In the 2017 season, Carrier appeared in 14 games and started two. He had eight receptions for 71 receiving yards. In addition, he had a role on special teams.

===Oakland / Las Vegas Raiders (second stint)===
On March 15, 2018, Carrier signed a three-year contract with the Oakland Raiders. In Week 14 of the 2018 season, Carrier scored a receiving touchdown in the 24–21 victory over the Pittsburgh Steelers.

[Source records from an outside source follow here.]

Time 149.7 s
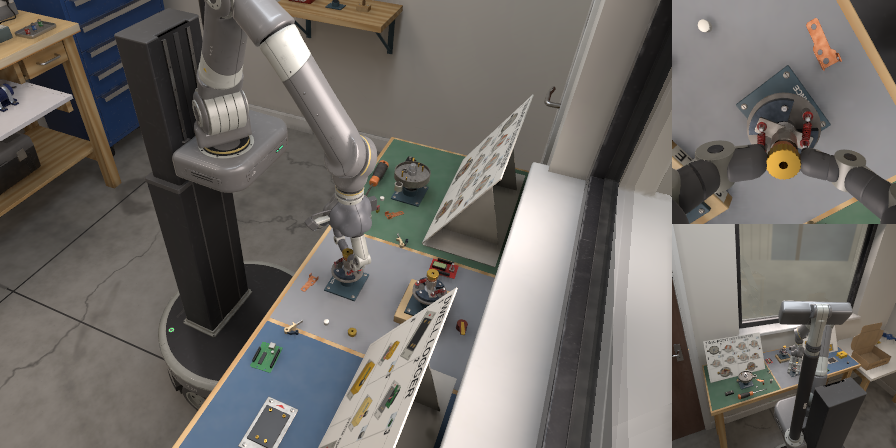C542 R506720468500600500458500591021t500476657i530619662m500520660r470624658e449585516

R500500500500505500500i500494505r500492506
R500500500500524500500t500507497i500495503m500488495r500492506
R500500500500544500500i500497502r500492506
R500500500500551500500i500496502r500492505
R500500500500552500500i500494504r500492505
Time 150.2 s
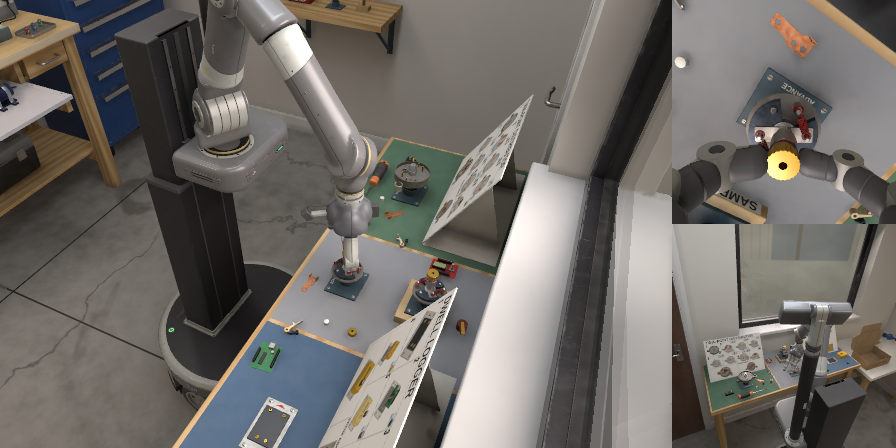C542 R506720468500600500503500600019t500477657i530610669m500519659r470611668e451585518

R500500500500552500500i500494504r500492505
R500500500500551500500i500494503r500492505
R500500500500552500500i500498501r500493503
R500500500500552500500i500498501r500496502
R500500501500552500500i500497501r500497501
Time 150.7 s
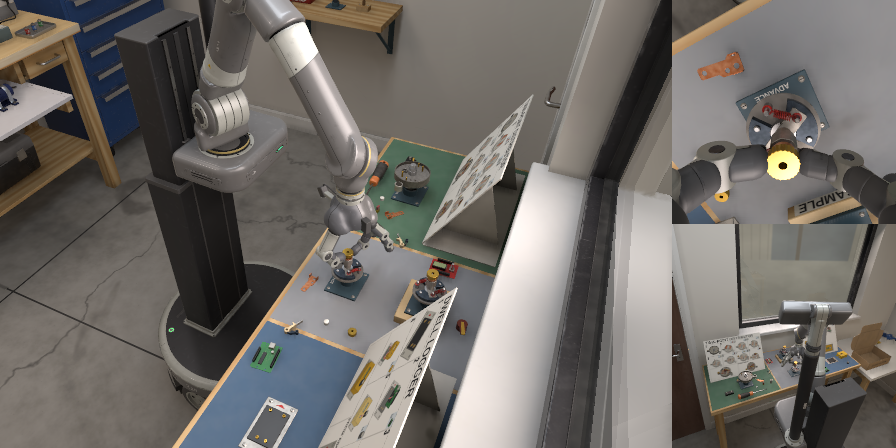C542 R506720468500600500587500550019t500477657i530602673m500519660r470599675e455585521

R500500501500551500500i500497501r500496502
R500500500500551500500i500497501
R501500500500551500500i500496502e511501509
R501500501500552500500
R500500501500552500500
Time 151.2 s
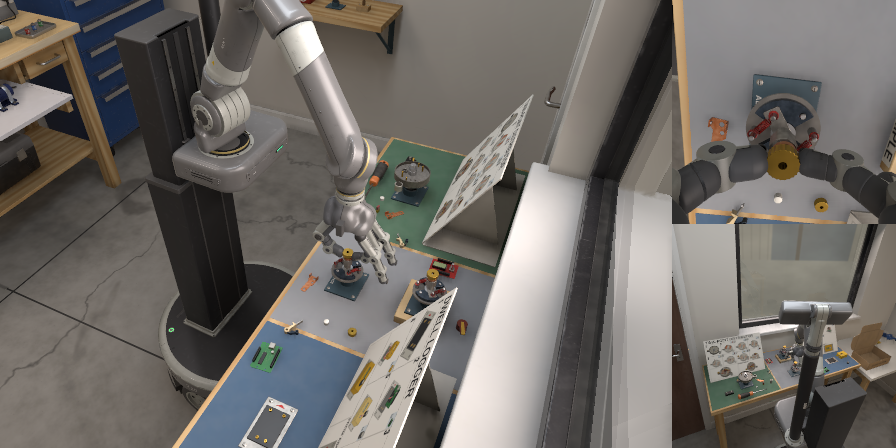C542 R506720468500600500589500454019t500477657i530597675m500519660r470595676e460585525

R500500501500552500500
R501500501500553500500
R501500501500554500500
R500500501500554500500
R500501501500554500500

In Week 13 of the 2019 season, he recorded a receiving touchdown against the Kansas City Chiefs in the 40–9 loss.

Carrier was fined $15,000 by the NFL on October 5, 2020, for attending a maskless charity event hosted by teammate Darren Waller during the COVID-19 pandemic in violation of the NFL's COVID-19 protocols for the 2020 season.

On March 19, 2021, Carrier re-signed with the Raiders on a one-year contract. He suffered a pec injury in Week 4 and was placed on injured reserve on October 9, 2021. He was activated on January 8, 2022.